I pranzi controvoglia con i parenti sono prove cui siamo sottoposti più o meno tutti, e trovano le loro massime espressioni in occasione di Natale e Pasqua. Superata la fase, comune a molti, della ribellione adolescenziale durante la quale si cercavano escamotage per evitarli, subentra generalmente una sorta di rassegnazione dettata dall’accettazione del proprio ruolo di adulti e dal fatto che abbuffarsi come troie in una gangbang, specie se il menù è diverso da quello di una gangbang, piace un po’ a tutti.

Perché si possa quindi superare nel migliore dei modi il pranzo pasquale – per vicinanza temporale prendiamo in esame quello – ho elaborato alcune tecniche.

Tecnica Prime Uve
Quante volte avete detto, senza magari poi tener fede al vostro proposito “stasera non bevo, domani ho i parenti”? Non bere? Nulla di più sbagliato. Certo, andare a letto presto e in condizioni accettabili significa svegliarsi per tempo e non doversi trascinare a tavola annaspando penosamente, ma taglia alcuni vantaggi da non sottovalutare.
Innanzitutto la sofferenza vi porta a mantenervi concentrati sull’obiettivo secondario, cioè mangiare senza ubriacarsi, cosa che potrebbe portarvi ad atteggiamenti troppo brillanti di cui vi pentireste al prossimo incontro con i parenti, e su quello primario, uscirne vivi e in tempi non biblici. Non va tralasciato neanche il mal di testa da hangover, capace di macinare tutta la merda che vorreste evitare (lo zio neogrillino, la cugina che si sposa e quella vegana che caga il cazzo per via dell’agnello, i bambini che frantumano il cazzo e così via) in un unico – seppur fastidioso – indistinto e lontano brusio.
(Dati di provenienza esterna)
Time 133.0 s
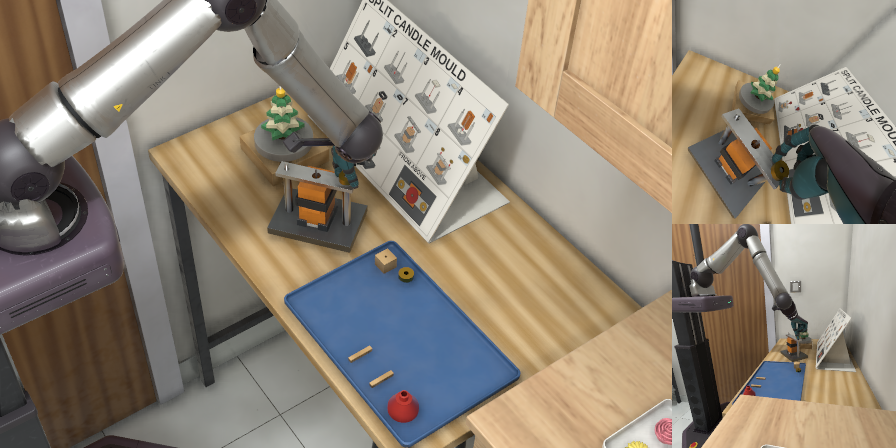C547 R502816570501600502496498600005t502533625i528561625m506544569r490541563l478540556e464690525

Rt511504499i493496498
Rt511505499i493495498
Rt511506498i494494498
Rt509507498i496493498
Inoltre un colorito tra il beige e il ‘ghiaia’ vi offre la possibilità di giustificare con “sto poco bene” il vostro mutismo e un’eventuale fuga prima del tempo. Sapete che qualche zio proverà a venire a vedere il vostro bluff con “fatto tardi ieri sera, eh?”, ma voi mentite sfacciatamente e dite di esservi addormentati alle 11.
Se non ve la sentite di mentire, addormentatevi davvero alle 11 (ma di mattina) dopo esservi impasticcati a qualche after.

Tecnica Kossiga
Da usarsi specialmente se non temete per la vostra reputazione presso i parenti o se la casa in cui ci si è riuniti è la vostra e non vedete l’ora di liberarla.
L’obiettivo è creare tensione sociale. Intromettetevi in qualunque discorso con la delicatezza di un’entrata di Materazzi: trattate lo zio grillino come un essere inferiore geneticamente, la cugina vegana come un’illusa idealista (mentre vi riempite le fauci di gustosissimo agnello) e liquidate velocemente quella che si sposa con considerazioni sprezzanti sull’inattualità e l’inutilità del matrimonio, non disdegnando aneddoti su matrimoni finiti malissimo e tradimenti. Se qualcuno, per allentare la tensione, prova a portare il discorso su argomentazioni più facete, zittite la tavolata intera con “smettiamola di parlare di queste cretinate”.
Anche vostra madre non vedrà l’ora di andarsene, ma verrete bollati come la testa di cazzo che effettivamente siete.
Per questo esiste la ‘variante servizi segreti’, ma richiede maggiore concentrazione e un discreto allenamento nei bar del circondario (dai quali, se scoperti, verrete allontanati a bottigliate). La finalità è la stessa ma la tecnica è più raffinata: si tratta sostanzialmente di mettere i parenti l’uno contro l’altro, senza che questi se ne accorgano. I campioni di questa tecnica, con l’aiuto di poche frasette buttate lì come fossero neutrali e superpartes, possono godersi le discussioni che si fanno più accese mentre degustano i cappelletti in brodo, e sorseggiare un amaro, senza che tra questi due momenti intercorrano tre o quattro ore, facendo magari anche la figura dei pacieri. Se siete attori consumati potete anche salutare con aria paternalistica e dispiaciuta i parenti che se ne vanno frettolosamente, invitandoli alla pace in nome dell’unione familiare.

Tecnica Vic Mackey
Si tratta di creare imbarazzo e rabbia all’interno di uno o più nuclei familiari piazzando prove che ne sputtanino almeno uno dei componenti, in modo che questi accelerino il ritorno a casa per chiarire la questione. Dalla classica macchia di rossetto sulla camicia di uno zio, a indizi su un flirt tra cuginetti. Non esagerate: il vibratore nella borsa della nonna o fotomontaggi che attestino la passione di vostro padre per il sesso interspecie sono un pochino troppo, e potrebbero sfuggirvi di mano le conseguenze. Specie se vostro padre si mette a piangere e confessa tutto.
Consigliatissimo: con una spesa vicina ai 10 euro potete piazzare un paio di grammi di fumo scadente addosso al cugino quattordicenne che vi sta sul cazzo.

In casi estremi
Tecnica MacGyver
Congelate un uovo di Pasqua. Appena i parenti si siedono rompetelo con un martello. Usando i pezzi di cioccolato più acuminati sgozzate i parenti.
Mangiate il cioccolato.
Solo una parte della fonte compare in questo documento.